Department of Mathematics, Dalian Maritime University, Dalian, China.
School of Computer Science and Technology, Tianjin University, Tianjin, China.
Bioinformatics. 2018 Jun 15;34(12):2029-2036. doi: 10.1093/bioinformatics/bty039.
Protein O-GlcNAcylation (O-GlcNAc) is an important post-translational modification of serine (S)/threonine (T) residues that involves multiple molecular and cellular processes. Recent studies have suggested that abnormal O-G1cNAcylation causes many diseases, such as cancer and various neurodegenerative diseases. With the available protein O-G1cNAcylation sites experimentally verified, it is highly desired to develop automated methods to rapidly and effectively identify O-GlcNAcylation sites. Although some computational methods have been proposed, their performance has been unsatisfactory, particularly in terms of prediction sensitivity.

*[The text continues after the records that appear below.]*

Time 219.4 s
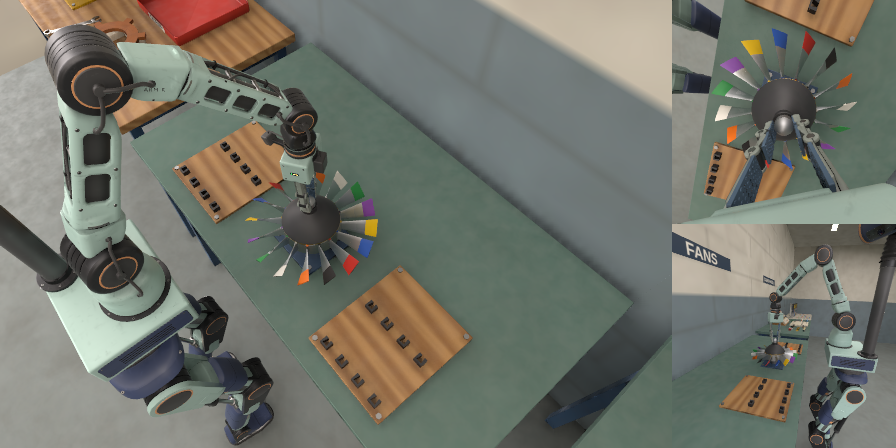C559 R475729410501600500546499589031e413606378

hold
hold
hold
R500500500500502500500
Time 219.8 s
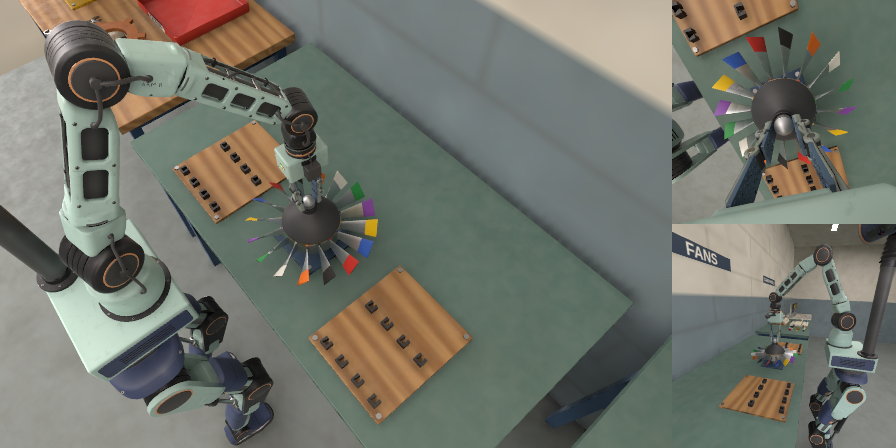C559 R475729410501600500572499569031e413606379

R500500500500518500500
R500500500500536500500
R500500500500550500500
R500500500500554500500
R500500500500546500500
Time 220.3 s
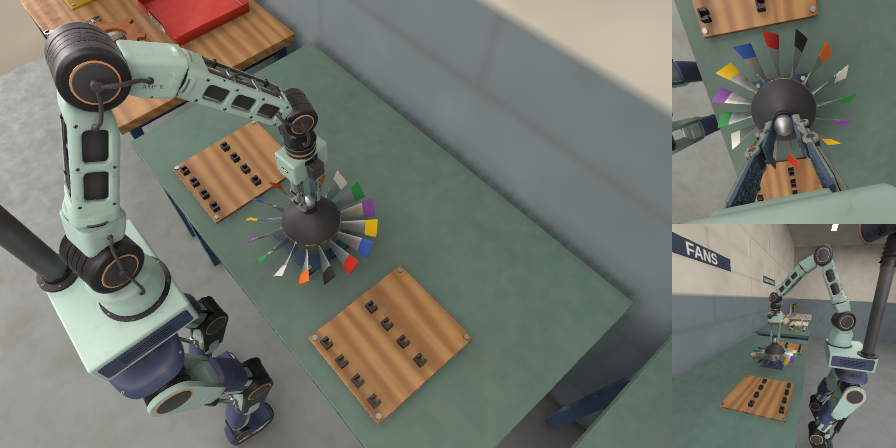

In this study, we developed an ensemble model O-GlcNAcPRED-II to identify potential O-GlcNAcylation sites. A K-means principal component analysis oversampling technique (KPCA) and fuzzy undersampling method (FUS) were first proposed and incorporated to reduce the proportion of the original positive and negative training samples. Then, rotation forest, a type of classifier-integrated system, was adopted to divide the eight types of feature space into several subsets using four sub-classifiers: random forest, k-nearest neighbour, naive Bayesian and support vector machine. We observed that O-GlcNAcPRED-II achieved a sensitivity of 81.05%, specificity of 95.91%, accuracy of 91.43% and Matthew's correlation coefficient of 0.7928 for five-fold cross-validation run 10 times. Additionally, the results obtained by O-GlcNAcPRED-II on two independent datasets also indicated that the proposed predictor outperformed five published prediction tools.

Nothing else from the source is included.